Yet, the district court concluded – and the Second Circuit concurred – that the NASL “failed to establish a likelihood of success on the merits, let alone a ‘clear showing’ of entitlement to relief.”[xxvi] Of particular importance was the courts’ determination that the NASL was required to meet a heightened legal standard. The purpose of a preliminary injunction is to preserve the relative positions of the parties, and courts often refer to preliminary injunctions as prohibitory or mandatory.[xxvii] Prohibitory injunctions maintain the status quo pending resolution of the case; mandatory injunctions alter it.[xxviii]

The Second Circuit held that the status quo between the parties was one in which the USSF annually decides which divisional designation applies to the NASL and that designation never lasts beyond one season of play.[xxix] If the court were to direct the USSF to grant a particular divisional designation for 2018 and beyond, it would be altering the status quo relationship between the parties. The court therefore concluded that NASL sought a “mandatory injunction,” for which it must show “a clear or substantial likelihood of success on the merits” – a higher standard than required for a prohibitory injunction and one in which the “balance of hardships” alternative was inapplicable.[xxx]

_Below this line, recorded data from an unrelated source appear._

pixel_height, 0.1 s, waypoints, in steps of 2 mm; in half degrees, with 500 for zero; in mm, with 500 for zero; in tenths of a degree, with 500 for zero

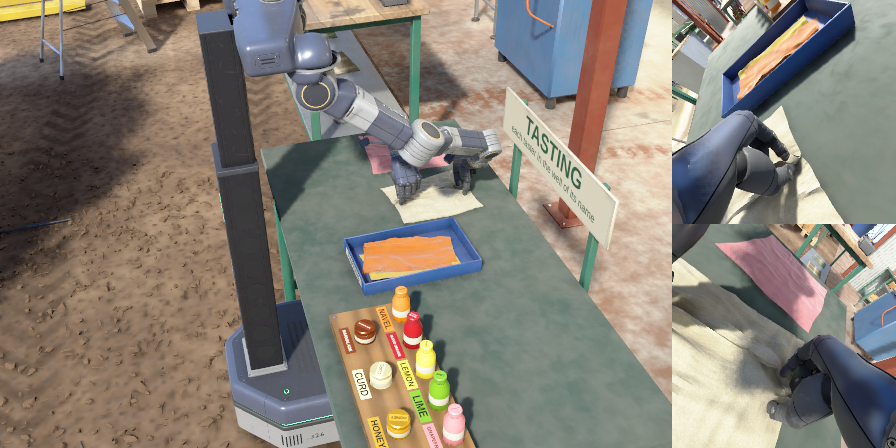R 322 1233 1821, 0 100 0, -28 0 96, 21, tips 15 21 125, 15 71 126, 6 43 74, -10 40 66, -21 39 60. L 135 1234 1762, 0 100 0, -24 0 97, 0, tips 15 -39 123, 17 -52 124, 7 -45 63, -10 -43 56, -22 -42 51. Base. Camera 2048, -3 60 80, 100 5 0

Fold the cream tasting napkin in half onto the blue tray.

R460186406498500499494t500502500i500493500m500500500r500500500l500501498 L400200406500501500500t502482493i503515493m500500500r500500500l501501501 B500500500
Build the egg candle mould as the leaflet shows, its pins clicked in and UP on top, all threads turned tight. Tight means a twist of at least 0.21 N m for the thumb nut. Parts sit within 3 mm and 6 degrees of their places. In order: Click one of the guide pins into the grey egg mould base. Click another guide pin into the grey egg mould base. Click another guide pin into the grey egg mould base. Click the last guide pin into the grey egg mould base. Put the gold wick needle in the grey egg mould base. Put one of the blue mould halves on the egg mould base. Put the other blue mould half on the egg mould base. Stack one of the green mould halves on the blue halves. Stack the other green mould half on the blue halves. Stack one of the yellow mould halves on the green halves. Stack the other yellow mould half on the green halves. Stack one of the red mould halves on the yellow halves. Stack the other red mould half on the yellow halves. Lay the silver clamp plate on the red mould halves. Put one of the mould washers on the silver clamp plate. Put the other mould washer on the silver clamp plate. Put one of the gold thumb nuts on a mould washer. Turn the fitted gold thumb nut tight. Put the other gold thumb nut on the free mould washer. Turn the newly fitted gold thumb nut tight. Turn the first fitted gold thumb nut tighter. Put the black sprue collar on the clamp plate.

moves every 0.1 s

Once the heightened legal standard was established, the NASL was required to show a clear likelihood of success on the merits. The NASL’s claims were anchored in Section 1 of the Sherman Act. Section 1 prohibits “[e]very contract, combination … or conspiracy[ ] in restraint of trade or commerce.”[xxxi] Accordingly, the NASL needed to present evidence of an agreement, scheme or conspiracy by and between USSF and its member bodies to suppress the NASL. In its complaint, the NASL claimed that there are “contracts, combinations and conspiracies led by USSF and its independent members, including MLS and USL, to apply its anticompetitive Professional League Standards to … protect the MLS monopoly.”[xxxii] In other words, the enactment and application of USSF’s divisional standards, according to NASL, supposedly reflect an ongoing conspiracy between USSF and MLS to exclude NASL from Division I.

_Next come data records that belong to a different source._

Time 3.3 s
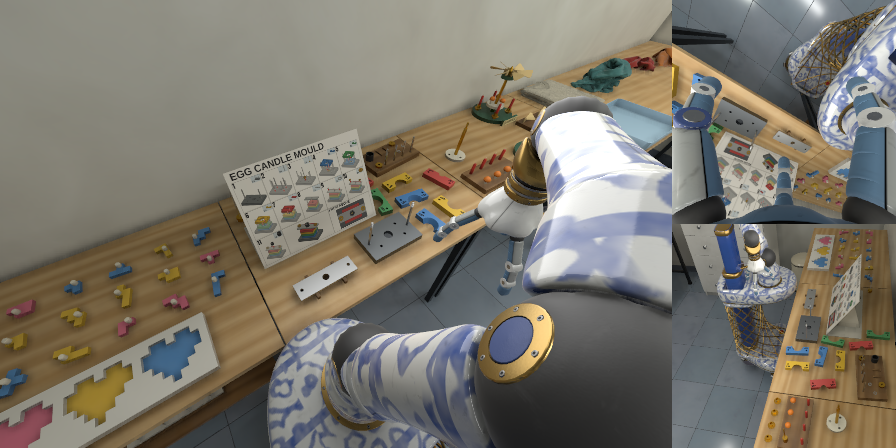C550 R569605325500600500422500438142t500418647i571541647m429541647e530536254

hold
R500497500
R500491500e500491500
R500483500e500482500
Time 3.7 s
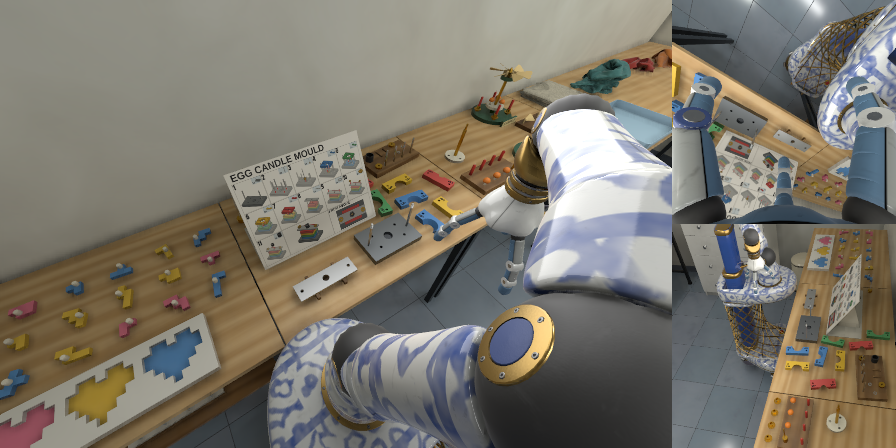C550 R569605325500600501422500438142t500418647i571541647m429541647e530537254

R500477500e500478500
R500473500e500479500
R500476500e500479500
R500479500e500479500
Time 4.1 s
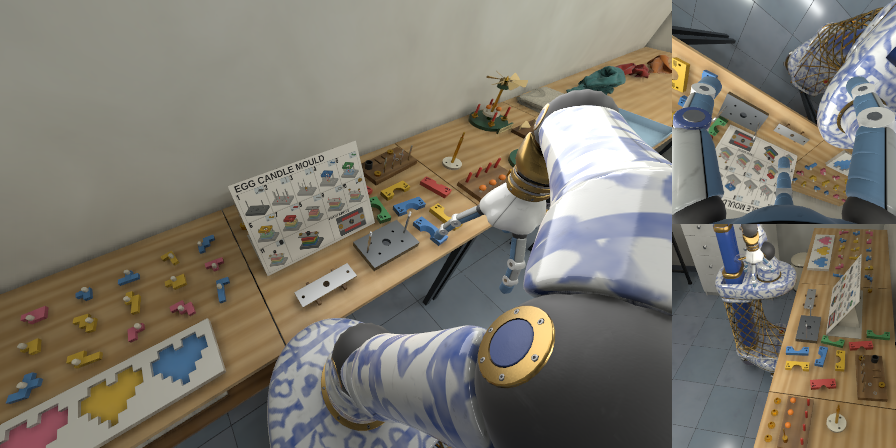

According to the district court, however, the NASL could only offer circumstantial evidence in support of its alleged concerted action.[xxxiii] Specifically the district court concluded that the USSF’s promulgation of divisional standards was not direct evidence of concerted action among the USSF, the leagues, and SUM.[xxxiv] In its analysis, the district court acknowledged that the broadcast and sponsorship agreement between SUM and the USSF[xxxv] posed “a conflict of interest.”[xxxvi] It also described as “troubling” the USSF’s admitted past intent to give MLS a head start in the industry.[xxxvii] The court nevertheless concluded that there was insufficient evidence of concerted action because the evidence did not tend to exclude the possibility that the USSF was acting independently in adopting, amending and applying its divisional standards.[xxxviii] Accordingly, the district court held, and the Second Circuit affirmed, that the circumstantial evidence presented by the NASL did not rise to the “clear likelihood of success” level necessary to obtain a mandatory preliminary injunction.[xxxix]

The district court further held that, even had the NASL demonstrated concerted action as required by Section 1 of the Sherman Act, the league still failed to prove an unreasonable restraint of trade under the rule of reason analysis.[xl] In its ruling, the district court applied a three-step rule of reason analysis.

Under the first step of the rule of reason, a plaintiff must demonstrate that the alleged restraint has an adverse effect on competition. Here, the NASL argued that there are significant differences between being classified as a Division I, II or III league – namely, financial benefits such as higher-value sponsorship opportunities and more potential for association with the U.S. national team.[xli] The court agreed and further concluded that the USSF had the power to exclude competition through the enactment and application of its divisional standards.[xlii] By ratcheting up its divisional requirements over the last two decades, the court held, the USSF imposed increasingly significant barriers to entry in the market for professional soccer in the U.S. and Canada.[xliii] Accordingly, the district court determined that the NASL had sufficiently established an adverse effect on competition in “the market for (1) top-tier and (2) second-tier men’s professional soccer leagues located in the United States and Canada.”[xliv]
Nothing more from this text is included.